Furthermore, the UV-vis absorption spectrum of the CuI film and STO wafer was recorded to investigate their optical property, respectively. As displayed in Fig. 3(a), the sharp absorption edge of the CuI film is at around 410 nm. And the optical bandgap can be estimated to be 3.0 eV by the Tauc plot using the UV-vis absorbance spectrum in Fig. 3(b). Meanwhile, the obvious absorption edge of the STO wafer is at around 400 nm in Fig. 3(c), and the corresponding bandgap could be calculated to be 3.1 eV, as seen in Fig. 3(d). Due to their approximate absorption edge and considerable bandgap width, the CuI/STO device may have strong coupling and unique photoelectric properties. The optical transmissivities of the obtained experimental samples are studied before the PD construction, and the corresponding results are displayed in Fig. 3(e). Both the CuI film and the STO wafer have good transparency in the visible region. The CuI film shows an obvious transmittance decline at about 400 nm, and then a gradual transmittance decline from 400 to 200 nm. Meanwhile, the STO film shows a sharp transmittance cut-off at about 400 nm. The CuI and STO films both maintain an average transmittance of 70% in the visible light region (400–760 nm) owing to the transparent crystal structure and the proper bandgap. Furthermore, the composite CuI/STO film has a high transmittance of >70% in the visible light range, and is opaque to ultraviolet radiation, with a sharp transmittance cut-off at about 400 nm. The light transmittance decreases sharply in the UV range, blocking 99.9% UV (200–385 nm) radiation. Fig. 3(f) displays the transmittance of the CuI/STO device photograph, which provides a clear observation of the PD transparency. The CuI/STO PD exhibits a visible light transparency of >70%, and the corresponding printed photograph can be distinguished evidently under the PD. These results are comparable to related transparent UV filters in previous literature.^27–29 Therefore, the CuI/STO device has a high visible light transparency (>70%) and a high UV shielding (>99.9%).
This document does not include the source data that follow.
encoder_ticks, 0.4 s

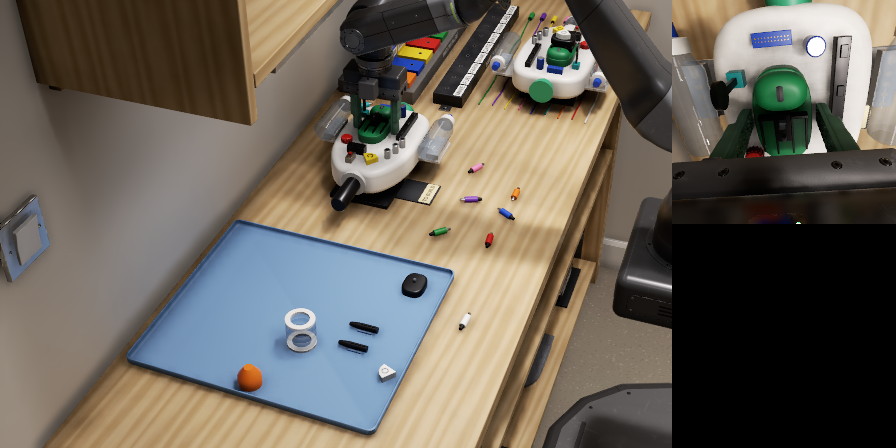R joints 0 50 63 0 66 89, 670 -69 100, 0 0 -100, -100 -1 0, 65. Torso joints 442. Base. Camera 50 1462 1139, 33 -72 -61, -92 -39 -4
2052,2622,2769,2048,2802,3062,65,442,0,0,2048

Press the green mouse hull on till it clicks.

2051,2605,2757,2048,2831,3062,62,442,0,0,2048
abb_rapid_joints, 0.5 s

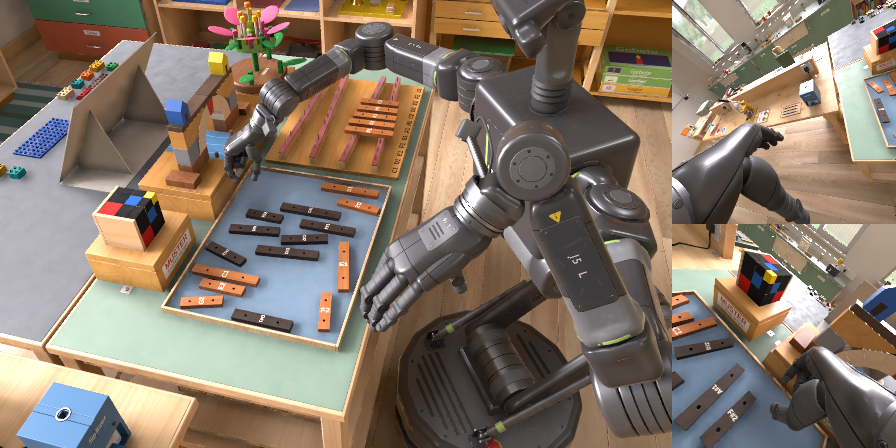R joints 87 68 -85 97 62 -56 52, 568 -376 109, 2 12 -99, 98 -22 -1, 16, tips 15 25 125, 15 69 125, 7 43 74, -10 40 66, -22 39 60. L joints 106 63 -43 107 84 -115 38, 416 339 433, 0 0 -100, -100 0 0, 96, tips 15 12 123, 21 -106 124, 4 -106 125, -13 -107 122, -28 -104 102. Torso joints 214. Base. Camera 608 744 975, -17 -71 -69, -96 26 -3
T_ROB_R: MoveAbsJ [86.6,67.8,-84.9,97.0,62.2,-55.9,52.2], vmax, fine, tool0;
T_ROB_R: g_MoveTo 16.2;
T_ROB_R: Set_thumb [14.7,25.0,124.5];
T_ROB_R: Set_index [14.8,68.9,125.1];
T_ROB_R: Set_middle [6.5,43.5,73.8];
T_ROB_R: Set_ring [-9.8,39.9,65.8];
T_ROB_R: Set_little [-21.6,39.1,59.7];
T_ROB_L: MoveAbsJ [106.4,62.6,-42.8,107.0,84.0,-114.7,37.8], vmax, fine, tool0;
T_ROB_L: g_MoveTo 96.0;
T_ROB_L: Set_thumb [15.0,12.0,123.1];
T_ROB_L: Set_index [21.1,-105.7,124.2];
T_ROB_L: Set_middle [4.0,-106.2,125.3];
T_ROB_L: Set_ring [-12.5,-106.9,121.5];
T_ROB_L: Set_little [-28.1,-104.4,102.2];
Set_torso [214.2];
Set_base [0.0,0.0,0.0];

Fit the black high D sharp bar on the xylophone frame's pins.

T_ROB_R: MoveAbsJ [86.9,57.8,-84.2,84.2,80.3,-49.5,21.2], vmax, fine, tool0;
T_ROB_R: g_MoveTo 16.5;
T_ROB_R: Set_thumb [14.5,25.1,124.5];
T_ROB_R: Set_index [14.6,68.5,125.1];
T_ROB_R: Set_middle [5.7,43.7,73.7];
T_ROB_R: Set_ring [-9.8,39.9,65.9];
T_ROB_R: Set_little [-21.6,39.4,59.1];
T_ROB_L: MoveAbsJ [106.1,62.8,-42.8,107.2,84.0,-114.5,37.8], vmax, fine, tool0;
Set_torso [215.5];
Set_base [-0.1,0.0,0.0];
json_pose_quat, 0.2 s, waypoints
Fig. 3 (a)–(d) UV-vis absorption spectrum of the CuI film (a) and STO wafer (c), and Tauc plot of the CuI film (b) and STO wafer (d) obtained from its absorbance spectrum, respectively. (e) The transmittance curves of the CuI film, the STO wafer and the CuI/STO film, respectively. (f) The photograph of the CuI/STO device on printed patterns.

To investigate the photoelectric performance and self-powered features of the CuI-based device, the p–n heterojunction between the p-CuI film and the n-STO film was constructed via a simple vacuum thermal evaporation method. Two small indium grains were bladed onto the CuI and STO film as electrodes to form the heterojunction devices. The planar p-CuI/n-GaN PDs were constructed, as schematically described in Fig. 4(a). The performance of the as-fabricated device was measured by a two-probe technique in the atmospheric environment at room temperature. To quantitatively characterize the performance of the CuI/STO PD, Fig. 4(b) exhibits the current voltage curve (I–V) of this device in the dark and under 400 nm light irradiation in a logarithmic plot. And the nonsymmetrical I–V curve of the CuI/STO PD in the dark indicates the rectifying behavior from the p–n junction. It is observed clearly that the photocurrent could reach up to 31 nA at 5 V under 400 nm light irradiation, which is slightly higher than the photocurrent (25 nA) at −5 V. Furthermore, the photocurrents of this device are as high as 20 000 times and 5000 times that of the dark current (1.5 pA) at 5 V and dark current (5.1 pA) at −5 V, respectively. In particular, an obvious shift of the I–V curve reveals the generation of an open-circuit voltage (0.5 V) upon 400 nm light irradiation. It is noteworthy that the great difference between the dark and photo current at zero bias reveals the excellent self-powered behaviors of this PD. In other words, upon 400 nm light irradiation, a large number of electron–hole pairs will be produced and separated. The built-in electric field generated by the heterojunction acts as the driving force, and the holes transfer from n-type STO to p-type CuI and electrons transport in the opposite direction. The high quality of the interface between CuI and STO was favourable to form the p–n heterojunction.

Fig. 4 (a) Schematic illustration of the CuI/STO device structure. (b)–(d) I–V curves of the CuI/STO device, pure CuI device and pure STO device, respectively.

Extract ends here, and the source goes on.